LADY FRANKENSTEIN (1971)

Cette version italienne du roman de Mary Shelley nous dévoile les intentions peu catholiques de la fille du docteur Frankenstein

LA FIGLIA DI FRANKENSTEIN

1971 – ITALIE

Réalisé par Mel Welles

Avec Joseph Cotten, Rosalba Neri, Paul Müller, Peter Whiteman, Mickey Hargitay, Herbert Fux

THEMA FRANKENSTEIN

En 1971, Mel Welles, qui jouait le rôle du vendeur de fleurs dans La Petite Boutique des Horreurs de Roger Corman, réalisait cette version décadente du thème de Frankenstein. Pourtant, tout commence sous un angle extrêmement classique. Le baron est d’ailleurs incarné par un acteur pour le moins prestigieux, puisqu’il s’agit de Joseph Cotten, qui eut l’honneur d’être dirigé par Orson Welles (Citizen Kane) et Alfred Hitchcock (L’Ombre d’un doute). Avec son assistant Charles Marshall (Paul Muller), il poursuit des expériences sur la réanimation. Son assistant émet bien quelques doutes, jugeant que ce qui concerne la vie et la mort devrait être laissé entre les mains de Dieu. Mais Frankenstein balaie ces scrupules d’un revers de main. « L’homme est Dieu » répond-il ainsi fièrement. Pour les besoins de leurs travaux, les deux hommes louent les services du sinistre Lynch (Herbert Fux), un pourvoyeur de cadavre qui parvient à leur fournir le corps robuste d’un condamné à mort. 

C’est le moment que choisit Tania, la fille de Frankenstein, incarnée par la toute belle Rosalba Neri, pour entrer en scène. Après avoir brillamment terminé ses études de chirurgie, elle regagne le château familial et s’intéresse de près aux activités de son père. Ce dernier préfère cependant la tenir à l’écart, malgré les protestations de la jeune fille, qui clame à qui veut l’entendre « je ne suis plus une enfant, je suis chirurgien ! ». Lorsque l’expérience commence, Mel Welles n’hésite pas à en faire trop : gros plans anatomiques, glougloutements de liquides dans les cornues, bande son surchargée de sonorités synthétiques angoissantes… La foudre frappe enfin le corps inanimé, le ramenant à la vie mais lui brûlant irrémédiablement le visage.

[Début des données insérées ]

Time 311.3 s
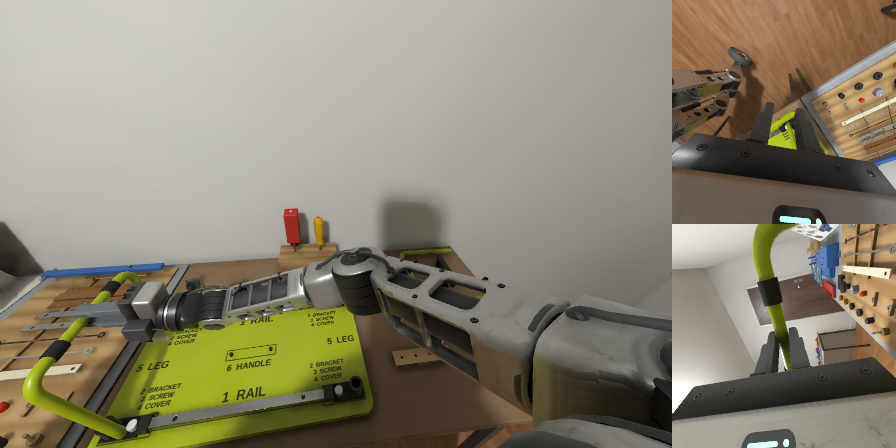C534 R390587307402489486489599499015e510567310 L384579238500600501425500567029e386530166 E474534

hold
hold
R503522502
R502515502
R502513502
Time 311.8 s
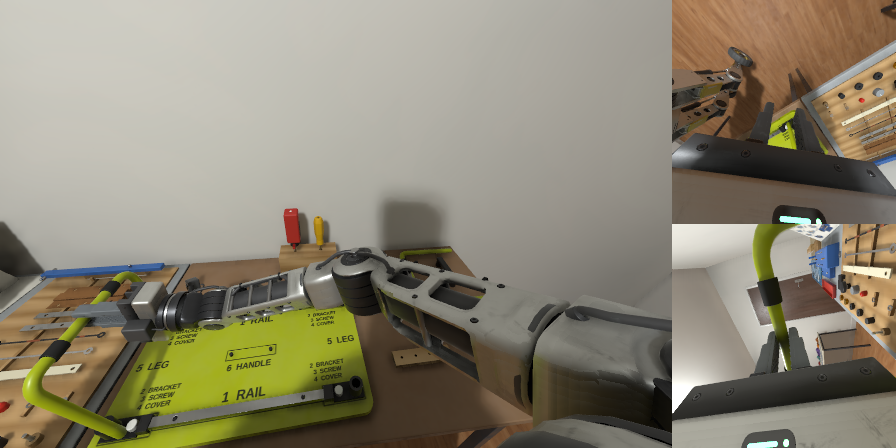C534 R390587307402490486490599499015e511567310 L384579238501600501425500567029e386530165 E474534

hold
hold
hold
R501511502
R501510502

Le monstre se redresse alors de toute sa hauteur et révèle des traits peu avenants : un crâne chauve hypertrophié, une figure à moitié déchiquetée et un œil protubérant qui sort bizarrement de son orbite. Aussitôt, « l’opéré » révèle ses instincts homicides en étouffant son créateur d’un câlin un peu trop expansif.

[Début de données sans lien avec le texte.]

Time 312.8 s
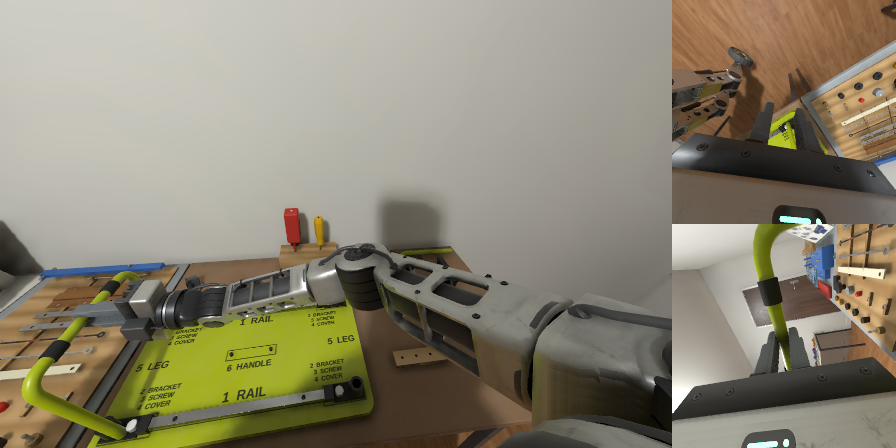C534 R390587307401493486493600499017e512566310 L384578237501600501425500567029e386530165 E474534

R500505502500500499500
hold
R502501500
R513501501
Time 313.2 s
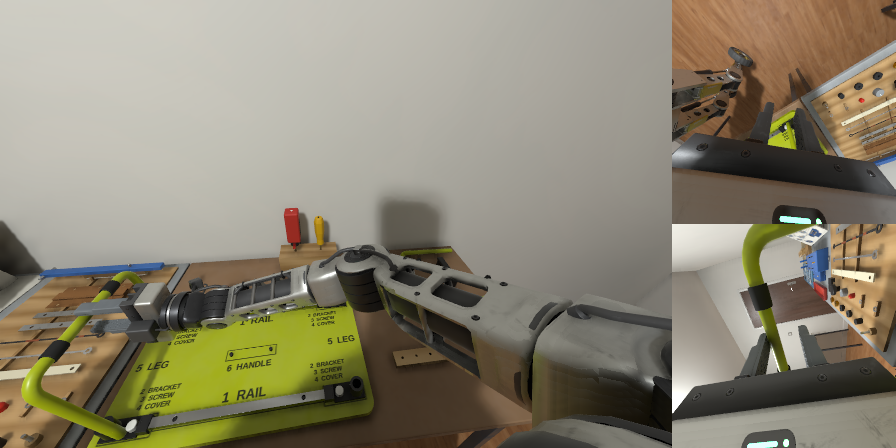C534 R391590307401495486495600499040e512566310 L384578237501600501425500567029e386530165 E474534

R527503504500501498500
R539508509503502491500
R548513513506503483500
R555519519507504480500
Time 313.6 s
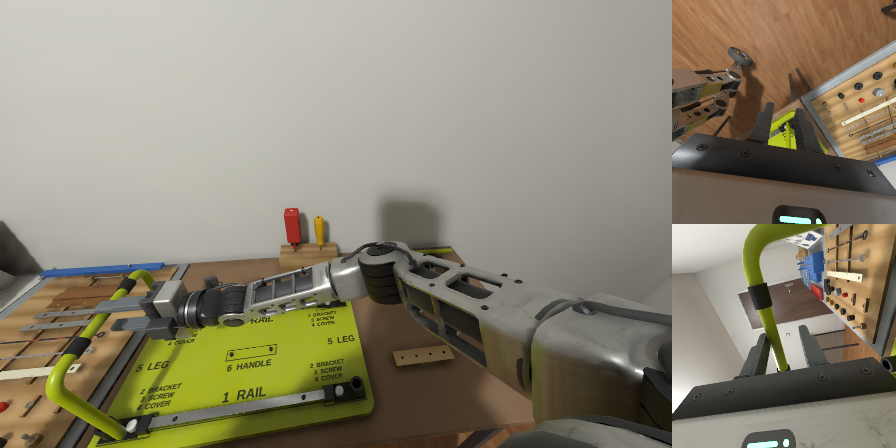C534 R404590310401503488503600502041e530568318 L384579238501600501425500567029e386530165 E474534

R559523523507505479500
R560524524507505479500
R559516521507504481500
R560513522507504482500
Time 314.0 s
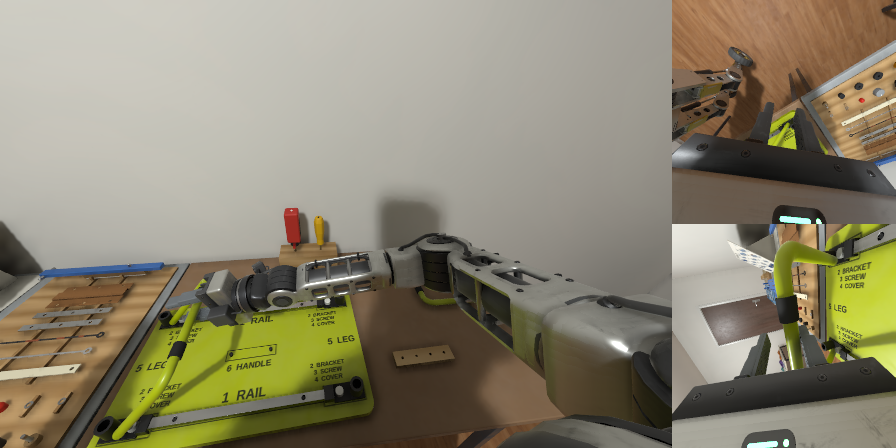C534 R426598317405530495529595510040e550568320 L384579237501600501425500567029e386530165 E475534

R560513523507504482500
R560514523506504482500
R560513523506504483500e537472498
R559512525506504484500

Nudité, horreur et décadence

Dès lors, Lady Frankenstein s’autorise toutes les démesures, incitant d’abord la majorité du casting féminin à se déshabiller intégralement. D’où une série de saynettes délicieusement gratuites où un couple copule en pleine nature, où la créature transporte une fille nue dans ses bras vigoureux avant de la jeter à l’eau (réminiscence du Frankenstein de 1931 ?), où une demoiselle peu pudique apparaît dans le lit de Lynch. Tania elle-même dévoile ses charmes en même temps que ses intentions inavouables. Elle compte en effet poursuivre les travaux de son défunt père et pousse le vieux Charles, amoureux transi, à laisser son cerveau à disposition pour qu’elle le greffe dans le corps jeune et beau d’un domestique attardé. Ce qui nous vaut un climax impensable où les deux créatures s’affrontent dans le château des Frankenstein. Tant d’excès posèrent les jalons d’autres œuvres outrancières comme Chair pour Frankenstein de Paul Morrisey. Les distributeurs français du film de Mel Welles, conscients du parfum de scandale potentiel, le sortirent d’ailleurs sous le titre très explicite de Lady Frankenstein, cette obsédée sexuelle.